# base 2 log of X

• 06-25-2007
Mario F.
base 2 log of X
I need to dinamically calculate the necessary bits to hold unsigned integrals subsets of varied size, sum these results and construct a std::bitset based on the final result.

But I can't seem to find a way to solve ceil(log2(x)) with the standard library.

The problem is with the log2(x), since apparently only the common and natural logarithms are offered.

Am I failing to see some other function? Is there a mathematical equivalent equation I can use?
• 06-25-2007
whiteflags
Quote:

Am I failing to see some other function?

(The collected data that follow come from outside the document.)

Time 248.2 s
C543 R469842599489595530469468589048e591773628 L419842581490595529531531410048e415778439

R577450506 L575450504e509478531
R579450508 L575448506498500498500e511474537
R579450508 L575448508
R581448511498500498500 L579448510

Is there a mathematical equivalent equation I can use?
logr(x) = logk(x) / logk(r)

Basically, using any constant radix, put log of x over the log of the desired radix and the answer is converted.
• 06-25-2007
This might help:
Code:

`loga(b) = log(b) / log (a)`
beaten by like a second![/edit]
• 06-25-2007
Mario F.
If it wasn't for that crude beard of yours I could kiss you.

Thanks a bunch!
• 06-25-2007
QuestionC
Don't use the log function to count bits. Putting aside the efficiency issue, consider accuracy. Since it turns the problem to floating point numbers, expressions like the following are ambiguous:

Code:

`int(log(4) / log(2)`
Is it int(.602059991/.301029995), or it int(.602059991/.301029996)? It's impossible to tell because of floating point precision.

Just shift bits if need be.
• 06-25-2007
QuestionC
Well, either shift bits or get creative if efficiency matters.
• 06-25-2007
Salem
> But I can't seem to find a way to solve ceil(log2(x)) with the standard library.
Isn't this going to be in effect the left most bit shifted left one place?

In binary, say you have 0101b (5) samples to store. The left-most bit is 0100b (4), which then shifted left one place is 1000b (8).
So you allocate space for 8, to store a maximum of 5 samples.

OK, maybe it's not the most accurate answer, but it's a lot easier to calculate.
• 06-26-2007
QuestionC
Actually, it's the number of bits.

ciel(log2(1-2)) -> 1
ciel(log2(3-4)) -> 2
ciel(log2(5-8)) -> 3

Well, there's the edge case on powers of 2, so technically floor(log2(x)) + 1. In any case, bit manipulation is totally the way to go.
• 06-26-2007
Mario F.
Thanks for the info guys. Much better options, no doubt.